Principal Component Analysis using Nonstationary Series (with James Hamilton and Xinwei Ma). [link]
Abstract: This paper develops a procedure for uncovering the common cyclical factors that drive a mix of stationary and nonstationary variables. The method does not require knowing which variables are nonstationary or the nature of the nonstationarity. An application to the FREDMD macroeconomic dataset demonstrates that the approach offers similar benefits to those of traditional principal component analysis with some added advantages.
Publications
Model Selection for Multivalued-Treatment Policy Learning in Observational Studies (with Yue Fang and Haitian Xie). Journal of Business & Economic Statistics (2025). [link]
Abstract: This study investigates the policy learning problem in observational studies, where the treatment variable can be multivalued and the propensity scores are unknown. We approximate the optimal policy in a global policy class with infinite complexity (VC/Natarajan) dimension, using a sequence of sieve policy classes with finite complexity dimension. The optimal policy within each sieve class is estimated by maximizing the empirical welfare, constructed through the doubly robust moment condition and cross-fitting method. To select the suitable sieve space, we maximize the penalized empirical welfare, with the penalty determined by either the Rademacher complexity or a holdout method. We establish oracle inequalities that demonstrate the bias and variance tradeoff achieved by the data-driven policy estimator. We also investigate two specific sieve selections: (a) a monotone single index model and (b) a systematic discretization method, which uses conventional sieve results for smooth functions such as linear sieves and deep neural networks. In the empirical study, we apply our method to examine the policy of assigning individuals to job training of different lengths.
Strength in numbers: robust mechanisms for public goods with many agents (with Haitian Xie). Social Choice and Welfare (2023). [link]

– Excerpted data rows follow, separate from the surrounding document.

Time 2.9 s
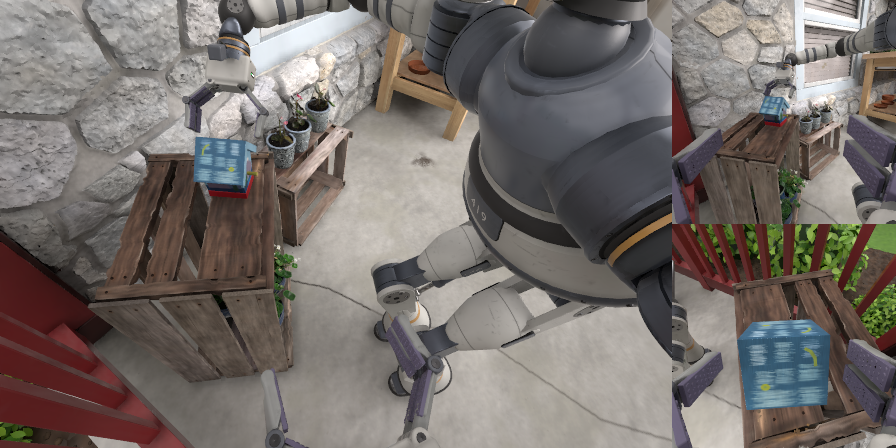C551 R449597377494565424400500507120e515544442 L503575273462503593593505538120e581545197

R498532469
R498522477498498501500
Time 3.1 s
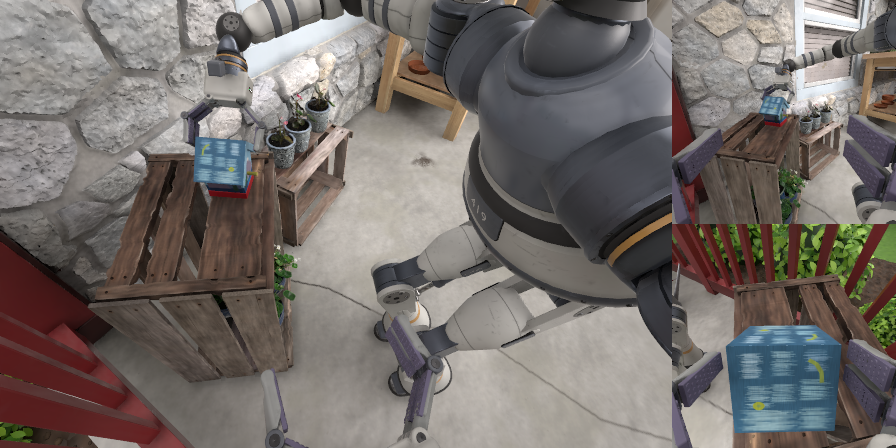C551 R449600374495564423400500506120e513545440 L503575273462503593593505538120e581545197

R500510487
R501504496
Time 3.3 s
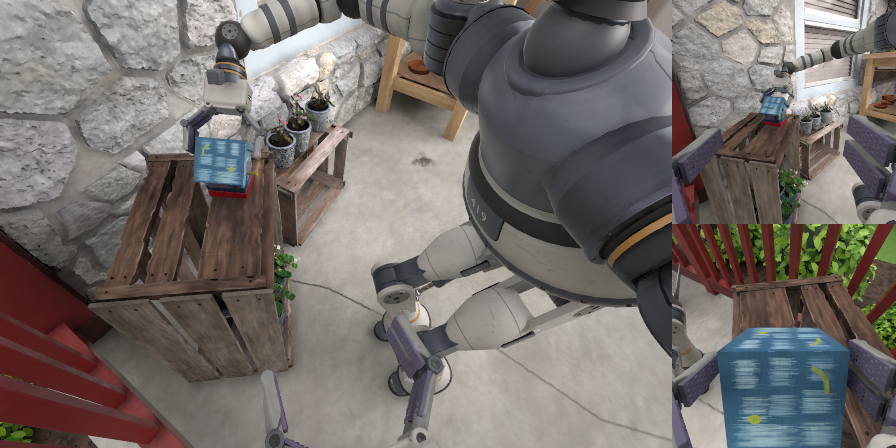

Abstract: This study examines the mechanism design problem for public goods provision in a large economy with n independent agents. We propose a class of dominant-strategy incentive compatible and ex-post individually rational mechanisms, which we call the adjusted mean-thresholding (AMT) mechanisms. We show that when the cost of provision grows slower than the square root n rate, the AMT mechanisms are both eventually ex-ante budget balanced and asymptotically efficient. When the cost grows faster than the square root n rate, in contrast, we show that any incentive compatible, individually rational, and eventually ex-ante budget balanced mechanism must have provision probability converging to zero and hence cannot be asymptotically efficient. The AMT mechanisms have a simple form and are more informationally robust when compared to, for example, the second-best mechanism. This is because the construction of an AMT mechanism depends only on the first moment of the valuation distribution.